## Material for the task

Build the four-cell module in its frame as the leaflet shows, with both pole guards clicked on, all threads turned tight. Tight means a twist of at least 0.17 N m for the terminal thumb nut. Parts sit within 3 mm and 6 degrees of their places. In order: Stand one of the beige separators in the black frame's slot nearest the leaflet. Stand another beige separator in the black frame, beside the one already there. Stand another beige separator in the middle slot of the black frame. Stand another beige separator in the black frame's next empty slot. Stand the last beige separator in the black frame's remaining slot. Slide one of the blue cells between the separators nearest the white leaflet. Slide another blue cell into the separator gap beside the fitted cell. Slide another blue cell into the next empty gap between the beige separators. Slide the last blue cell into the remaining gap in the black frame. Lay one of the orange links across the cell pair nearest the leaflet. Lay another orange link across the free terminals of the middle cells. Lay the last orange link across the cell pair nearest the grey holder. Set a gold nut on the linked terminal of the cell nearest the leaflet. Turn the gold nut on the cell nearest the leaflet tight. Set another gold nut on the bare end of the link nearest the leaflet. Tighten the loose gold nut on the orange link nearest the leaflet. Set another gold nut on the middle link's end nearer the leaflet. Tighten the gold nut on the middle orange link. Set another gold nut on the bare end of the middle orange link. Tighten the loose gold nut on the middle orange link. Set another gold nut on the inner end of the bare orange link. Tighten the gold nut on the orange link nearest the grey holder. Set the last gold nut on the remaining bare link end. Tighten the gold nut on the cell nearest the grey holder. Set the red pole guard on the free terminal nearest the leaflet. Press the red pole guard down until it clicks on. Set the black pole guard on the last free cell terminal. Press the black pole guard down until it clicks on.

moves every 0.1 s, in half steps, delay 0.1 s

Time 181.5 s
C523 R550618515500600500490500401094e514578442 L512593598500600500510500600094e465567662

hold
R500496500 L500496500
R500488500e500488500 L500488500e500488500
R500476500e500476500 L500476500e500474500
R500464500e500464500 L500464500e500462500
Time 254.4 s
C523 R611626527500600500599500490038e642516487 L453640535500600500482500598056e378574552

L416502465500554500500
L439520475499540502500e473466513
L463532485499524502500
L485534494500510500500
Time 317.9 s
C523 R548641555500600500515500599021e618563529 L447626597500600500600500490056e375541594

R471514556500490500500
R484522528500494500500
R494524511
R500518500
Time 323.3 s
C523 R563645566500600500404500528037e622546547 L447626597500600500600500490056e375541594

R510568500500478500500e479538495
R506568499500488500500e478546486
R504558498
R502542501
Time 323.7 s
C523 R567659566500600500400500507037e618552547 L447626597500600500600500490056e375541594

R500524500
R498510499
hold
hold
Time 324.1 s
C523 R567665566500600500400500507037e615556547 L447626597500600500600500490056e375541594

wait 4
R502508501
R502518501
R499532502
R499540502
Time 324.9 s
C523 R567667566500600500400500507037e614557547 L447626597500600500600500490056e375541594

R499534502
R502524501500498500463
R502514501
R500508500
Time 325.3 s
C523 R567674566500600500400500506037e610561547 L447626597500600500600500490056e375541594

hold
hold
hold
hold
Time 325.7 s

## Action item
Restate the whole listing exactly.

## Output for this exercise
Build the four-cell module in its frame as the leaflet shows, with both pole guards clicked on, all threads turned tight. Tight means a twist of at least 0.17 N m for the terminal thumb nut. Parts sit within 3 mm and 6 degrees of their places. In order: Stand one of the beige separators in the black frame's slot nearest the leaflet. Stand another beige separator in the black frame, beside the one already there. Stand another beige separator in the middle slot of the black frame. Stand another beige separator in the black frame's next empty slot. Stand the last beige separator in the black frame's remaining slot. Slide one of the blue cells between the separators nearest the white leaflet. Slide another blue cell into the separator gap beside the fitted cell. Slide another blue cell into the next empty gap between the beige separators. Slide the last blue cell into the remaining gap in the black frame. Lay one of the orange links across the cell pair nearest the leaflet. Lay another orange link across the free terminals of the middle cells. Lay the last orange link across the cell pair nearest the grey holder. Set a gold nut on the linked terminal of the cell nearest the leaflet. Turn the gold nut on the cell nearest the leaflet tight. Set another gold nut on the bare end of the link nearest the leaflet. Tighten the loose gold nut on the orange link nearest the leaflet. Set another gold nut on the middle link's end nearer the leaflet. Tighten the gold nut on the middle orange link. Set another gold nut on the bare end of the middle orange link. Tighten the loose gold nut on the middle orange link. Set another gold nut on the inner end of the bare orange link. Tighten the gold nut on the orange link nearest the grey holder. Set the last gold nut on the remaining bare link end. Tighten the gold nut on the cell nearest the grey holder. Set the red pole guard on the free terminal nearest the leaflet. Press the red pole guard down until it clicks on. Set the black pole guard on the last free cell terminal. Press the black pole guard down until it clicks on.

moves every 0.1 s, in half steps, delay 0.1 s

Time 181.5 s
C523 R550618515500600500490500401094e514578442 L512593598500600500510500600094e465567662

hold
R500496500 L500496500
R500488500e500488500 L500488500e500488500
R500476500e500476500 L500476500e500474500
R500464500e500464500 L500464500e500462500
Time 254.4 s
C523 R611626527500600500599500490038e642516487 L453640535500600500482500598056e378574552

L416502465500554500500
L439520475499540502500e473466513
L463532485499524502500
L485534494500510500500
Time 317.9 s
C523 R548641555500600500515500599021e618563529 L447626597500600500600500490056e375541594

R471514556500490500500
R484522528500494500500
R494524511
R500518500
Time 323.3 s
C523 R563645566500600500404500528037e622546547 L447626597500600500600500490056e375541594

R510568500500478500500e479538495
R506568499500488500500e478546486
R504558498
R502542501
Time 323.7 s
C523 R567659566500600500400500507037e618552547 L447626597500600500600500490056e375541594

R500524500
R498510499
hold
hold
Time 324.1 s
C523 R567665566500600500400500507037e615556547 L447626597500600500600500490056e375541594

wait 4
R502508501
R502518501
R499532502
R499540502
Time 324.9 s
C523 R567667566500600500400500507037e614557547 L447626597500600500600500490056e375541594

R499534502
R502524501500498500463
R502514501
R500508500
Time 325.3 s
C523 R567674566500600500400500506037e610561547 L447626597500600500600500490056e375541594

hold
hold
hold
hold
Time 325.7 s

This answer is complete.